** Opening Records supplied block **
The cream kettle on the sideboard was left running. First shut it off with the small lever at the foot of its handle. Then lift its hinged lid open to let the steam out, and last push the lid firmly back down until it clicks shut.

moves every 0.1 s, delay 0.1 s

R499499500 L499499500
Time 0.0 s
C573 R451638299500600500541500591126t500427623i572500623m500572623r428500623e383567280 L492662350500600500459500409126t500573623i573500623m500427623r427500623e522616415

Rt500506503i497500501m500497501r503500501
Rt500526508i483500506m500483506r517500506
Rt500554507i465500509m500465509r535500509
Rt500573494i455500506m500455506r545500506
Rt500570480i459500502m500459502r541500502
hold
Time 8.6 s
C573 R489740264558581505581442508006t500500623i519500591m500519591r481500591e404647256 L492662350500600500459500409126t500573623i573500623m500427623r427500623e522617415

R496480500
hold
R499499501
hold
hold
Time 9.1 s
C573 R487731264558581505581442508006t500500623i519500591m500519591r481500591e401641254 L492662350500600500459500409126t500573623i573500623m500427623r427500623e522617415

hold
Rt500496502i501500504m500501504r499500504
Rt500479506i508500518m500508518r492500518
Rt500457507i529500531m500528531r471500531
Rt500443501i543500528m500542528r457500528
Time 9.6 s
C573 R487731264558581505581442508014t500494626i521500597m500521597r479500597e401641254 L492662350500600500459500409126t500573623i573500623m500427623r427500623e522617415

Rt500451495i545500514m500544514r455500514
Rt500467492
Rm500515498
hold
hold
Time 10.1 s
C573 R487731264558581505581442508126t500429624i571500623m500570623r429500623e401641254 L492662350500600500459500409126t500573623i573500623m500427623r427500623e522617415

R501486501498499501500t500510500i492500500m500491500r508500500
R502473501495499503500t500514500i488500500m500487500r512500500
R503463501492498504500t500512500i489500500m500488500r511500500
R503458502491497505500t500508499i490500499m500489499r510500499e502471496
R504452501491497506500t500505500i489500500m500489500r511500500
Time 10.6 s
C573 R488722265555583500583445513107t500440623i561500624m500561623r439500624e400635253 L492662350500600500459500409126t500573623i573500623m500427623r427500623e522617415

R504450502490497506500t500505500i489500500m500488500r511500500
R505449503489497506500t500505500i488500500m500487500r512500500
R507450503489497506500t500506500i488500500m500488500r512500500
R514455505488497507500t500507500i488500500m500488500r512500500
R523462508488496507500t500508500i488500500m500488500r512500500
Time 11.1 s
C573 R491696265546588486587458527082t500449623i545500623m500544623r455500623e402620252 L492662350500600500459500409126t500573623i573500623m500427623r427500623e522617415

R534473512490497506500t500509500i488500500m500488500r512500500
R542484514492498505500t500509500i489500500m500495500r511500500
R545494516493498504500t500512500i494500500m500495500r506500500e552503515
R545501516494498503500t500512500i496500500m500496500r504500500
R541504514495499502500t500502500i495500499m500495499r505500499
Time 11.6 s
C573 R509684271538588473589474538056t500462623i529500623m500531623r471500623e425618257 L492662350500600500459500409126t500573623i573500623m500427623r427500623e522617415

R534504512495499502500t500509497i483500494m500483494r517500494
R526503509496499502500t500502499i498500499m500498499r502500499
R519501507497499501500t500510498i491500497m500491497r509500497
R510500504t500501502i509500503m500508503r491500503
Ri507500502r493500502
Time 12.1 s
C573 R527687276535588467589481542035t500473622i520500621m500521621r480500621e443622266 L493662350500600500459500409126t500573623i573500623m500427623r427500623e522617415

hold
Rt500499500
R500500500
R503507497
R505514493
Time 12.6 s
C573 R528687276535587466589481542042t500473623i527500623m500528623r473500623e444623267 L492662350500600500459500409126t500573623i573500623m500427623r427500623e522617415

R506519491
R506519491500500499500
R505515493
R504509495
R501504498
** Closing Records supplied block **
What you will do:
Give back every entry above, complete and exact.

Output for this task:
The cream kettle on the sideboard was left running. First shut it off with the small lever at the foot of its handle. Then lift its hinged lid open to let the steam out, and last push the lid firmly back down until it clicks shut.

moves every 0.1 s, delay 0.1 s

R499499500 L499499500
Time 0.0 s
C573 R451638299500600500541500591126t500427623i572500623m500572623r428500623e383567280 L492662350500600500459500409126t500573623i573500623m500427623r427500623e522616415

Rt500506503i497500501m500497501r503500501
Rt500526508i483500506m500483506r517500506
Rt500554507i465500509m500465509r535500509
Rt500573494i455500506m500455506r545500506
Rt500570480i459500502m500459502r541500502
hold
Time 8.6 s
C573 R489740264558581505581442508006t500500623i519500591m500519591r481500591e404647256 L492662350500600500459500409126t500573623i573500623m500427623r427500623e522617415

R496480500
hold
R499499501
hold
hold
Time 9.1 s
C573 R487731264558581505581442508006t500500623i519500591m500519591r481500591e401641254 L492662350500600500459500409126t500573623i573500623m500427623r427500623e522617415

hold
Rt500496502i501500504m500501504r499500504
Rt500479506i508500518m500508518r492500518
Rt500457507i529500531m500528531r471500531
Rt500443501i543500528m500542528r457500528
Time 9.6 s
C573 R487731264558581505581442508014t500494626i521500597m500521597r479500597e401641254 L492662350500600500459500409126t500573623i573500623m500427623r427500623e522617415

Rt500451495i545500514m500544514r455500514
Rt500467492
Rm500515498
hold
hold
Time 10.1 s
C573 R487731264558581505581442508126t500429624i571500623m500570623r429500623e401641254 L492662350500600500459500409126t500573623i573500623m500427623r427500623e522617415

R501486501498499501500t500510500i492500500m500491500r508500500
R502473501495499503500t500514500i488500500m500487500r512500500
R503463501492498504500t500512500i489500500m500488500r511500500
R503458502491497505500t500508499i490500499m500489499r510500499e502471496
R504452501491497506500t500505500i489500500m500489500r511500500
Time 10.6 s
C573 R488722265555583500583445513107t500440623i561500624m500561623r439500624e400635253 L492662350500600500459500409126t500573623i573500623m500427623r427500623e522617415

R504450502490497506500t500505500i489500500m500488500r511500500
R505449503489497506500t500505500i488500500m500487500r512500500
R507450503489497506500t500506500i488500500m500488500r512500500
R514455505488497507500t500507500i488500500m500488500r512500500
R523462508488496507500t500508500i488500500m500488500r512500500
Time 11.1 s
C573 R491696265546588486587458527082t500449623i545500623m500544623r455500623e402620252 L492662350500600500459500409126t500573623i573500623m500427623r427500623e522617415

R534473512490497506500t500509500i488500500m500488500r512500500
R542484514492498505500t500509500i489500500m500495500r511500500
R545494516493498504500t500512500i494500500m500495500r506500500e552503515
R545501516494498503500t500512500i496500500m500496500r504500500
R541504514495499502500t500502500i495500499m500495499r505500499
Time 11.6 s
C573 R509684271538588473589474538056t500462623i529500623m500531623r471500623e425618257 L492662350500600500459500409126t500573623i573500623m500427623r427500623e522617415

R534504512495499502500t500509497i483500494m500483494r517500494
R526503509496499502500t500502499i498500499m500498499r502500499
R519501507497499501500t500510498i491500497m500491497r509500497
R510500504t500501502i509500503m500508503r491500503
Ri507500502r493500502
Time 12.1 s
C573 R527687276535588467589481542035t500473622i520500621m500521621r480500621e443622266 L493662350500600500459500409126t500573623i573500623m500427623r427500623e522617415

hold
Rt500499500
R500500500
R503507497
R505514493
Time 12.6 s
C573 R528687276535587466589481542042t500473623i527500623m500528623r473500623e444623267 L492662350500600500459500409126t500573623i573500623m500427623r427500623e522617415

R506519491
R506519491500500499500
R505515493
R504509495
R501504498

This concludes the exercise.